By now, you may have heard the exciting news that Edge Processor, the easy-to-use Splunk data preparation tool for filtering, transformations, and routing at the edge, is now Generally Available. Edge Processor allows data administrators for Splunk environments the ability to drop unnecessary data, mask sensitive fields, enrich payloads, and conditionally route data to the appropriate destination. Managed via Splunk Cloud Platform but deployed at the customer data edge, Edge Processor helps you control data costs and prepare your data for effective downstream use.

Alongside the announcement of the GA of Edge Processor, we are also excited to announce the General Availability of the SPL2 Profile for Edge Processor! The SPL2 Profile for Edge Processor contains the specific subset of powerful SPL2 commands and functions that can be used to control and transform data behavior within Edge Processor, and represents a portion of the entire SPL2 language surface area.

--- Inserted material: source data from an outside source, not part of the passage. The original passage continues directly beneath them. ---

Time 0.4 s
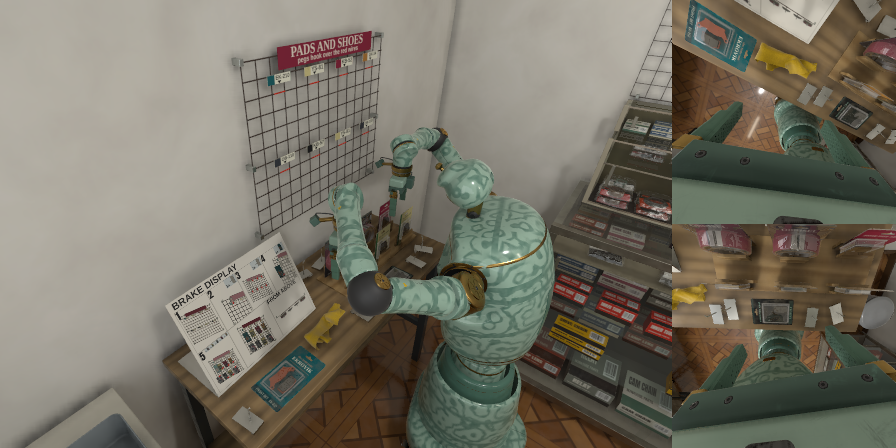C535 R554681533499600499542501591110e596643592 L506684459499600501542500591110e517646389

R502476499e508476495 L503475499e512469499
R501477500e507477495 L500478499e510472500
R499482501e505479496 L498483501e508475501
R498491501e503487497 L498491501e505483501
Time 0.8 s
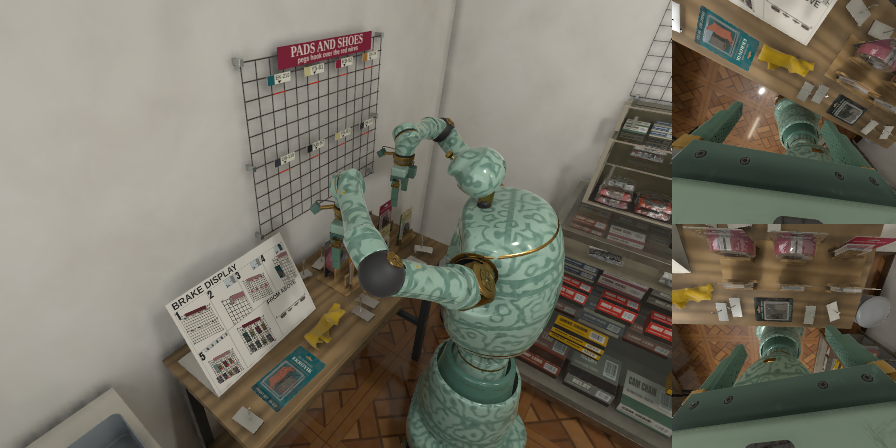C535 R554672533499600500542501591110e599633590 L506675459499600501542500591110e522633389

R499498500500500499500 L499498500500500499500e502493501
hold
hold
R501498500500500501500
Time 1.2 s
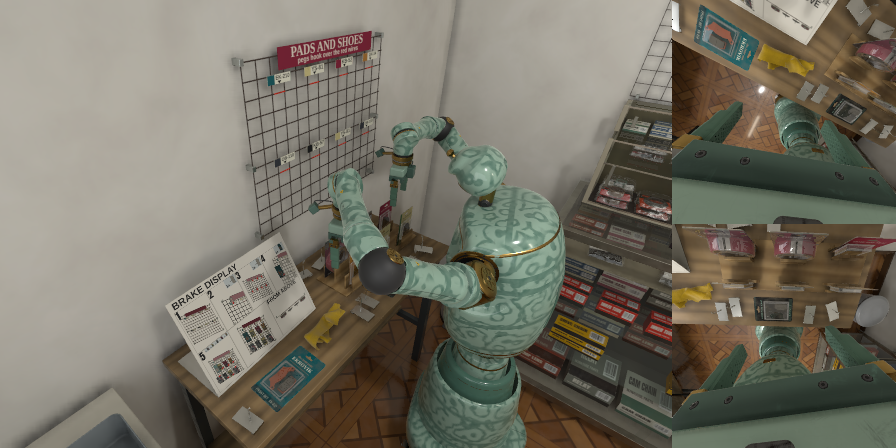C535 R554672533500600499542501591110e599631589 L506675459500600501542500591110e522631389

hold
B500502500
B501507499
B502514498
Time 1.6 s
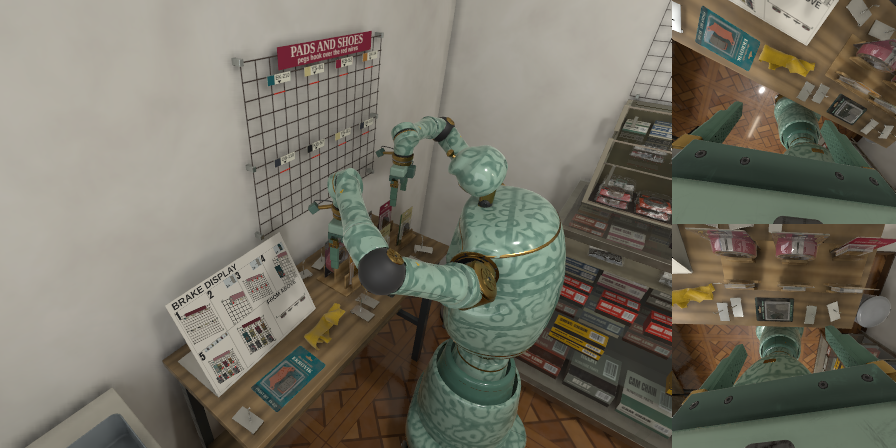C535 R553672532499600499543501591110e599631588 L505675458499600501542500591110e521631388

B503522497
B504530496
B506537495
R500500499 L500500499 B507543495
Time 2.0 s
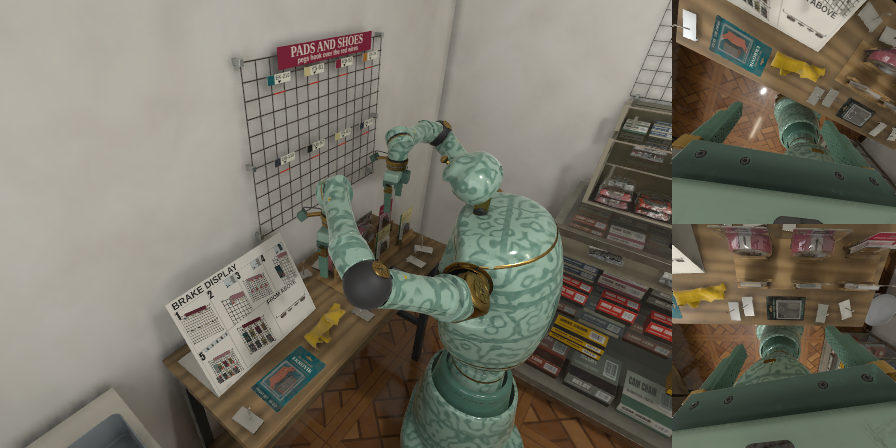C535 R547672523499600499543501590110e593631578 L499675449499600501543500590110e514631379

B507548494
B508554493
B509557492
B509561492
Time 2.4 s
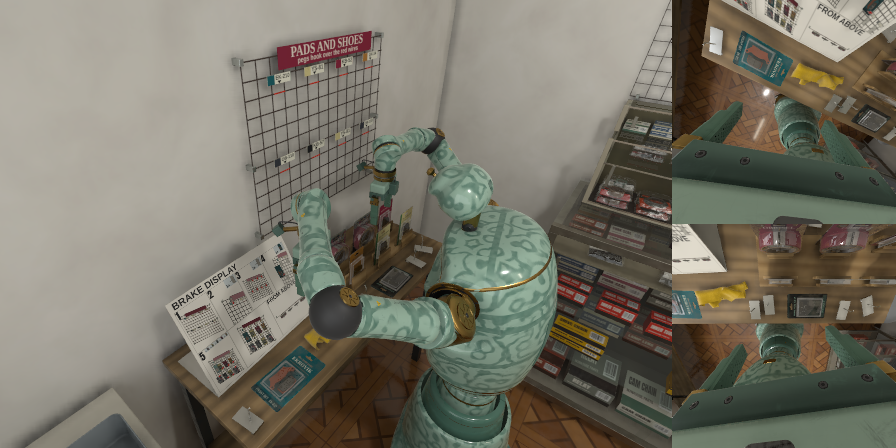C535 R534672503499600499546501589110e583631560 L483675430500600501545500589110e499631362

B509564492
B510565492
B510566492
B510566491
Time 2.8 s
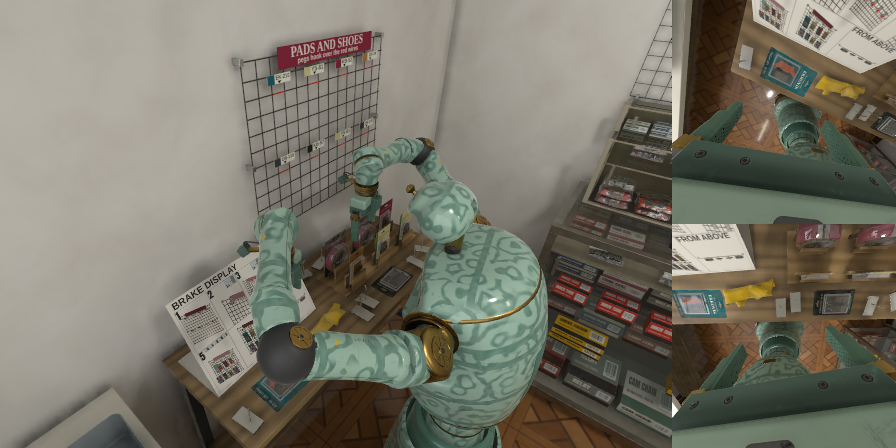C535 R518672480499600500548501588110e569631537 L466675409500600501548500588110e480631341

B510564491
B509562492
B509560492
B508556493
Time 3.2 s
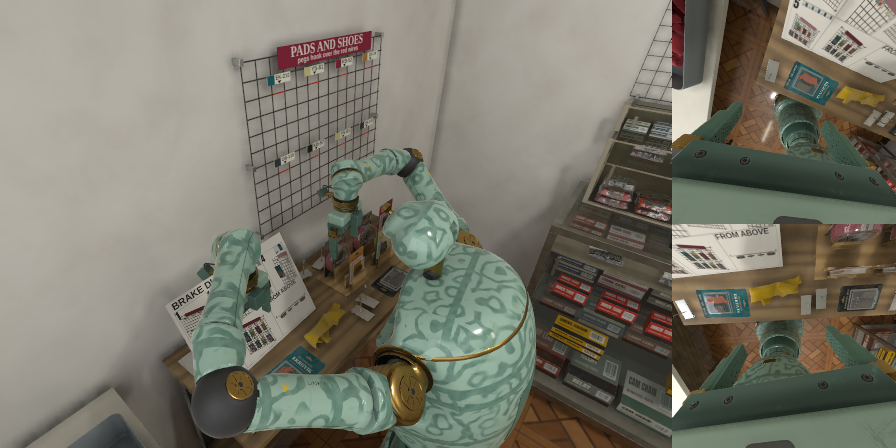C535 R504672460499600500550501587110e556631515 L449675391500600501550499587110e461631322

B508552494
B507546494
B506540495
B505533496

In Edge Processor, there are two ways you can define your processing pipelines. The first, which is fantastic for quick and easy pipeline authoring, allows data administrators to take advantage of the point-and-click features of the Edge Processor pipeline editor. From this same pipeline editor experience, users can also opt to directly interact in the SPL2 code editor window for extremely flexible pipeline authoring.  This allows data administrators to directly use Splunk’s SPL2 language to author pipelines via a code editor in a manner familiar to SPL experts. This is extremely exciting, as it allows SPL syntactical patterns to be used for transformations on data in motion! Let’s learn a bit more.

What is SPL2? 

SPL2 is Splunk’s next-generation data search and preparation language designed to serve as the single entry point for a wide range of data handling scenarios and in the future will be available across multiple products. Users can leverage SPL2 to author pipelines that process data in motion, create and validate data schemas while leveraging in-line tooling and documentation. SPL2 seeks to enable a “learn once, use anywhere” language model across all Splunk features in a manner extremely familiar to SPL users today.

SPL2 takes the great parts of SPL - the syntax, the most used commands, the investigation-friendliness, and the flow-like structure - and makes it available for use not only against data at rest (e.g., via splunkd), but also for streaming runtimes. This allows data administrators, developers, and others who are familiar with SPL, but unfamiliar with configuring complex rules in props and transforms, to translate their existing SPL knowledge and apply it directly to data in-motion, via Edge Processor.

A template for an SPL2 pipeline that masks IP addresses from the hostname field of syslog data.

SPL2 is already used implicitly by multiple Splunk products today under the hood, to handle data preparation, processing, search, and more. Over time, we intend to make SPL2 available across the entire Splunk portfolio to support a truly unified platform. 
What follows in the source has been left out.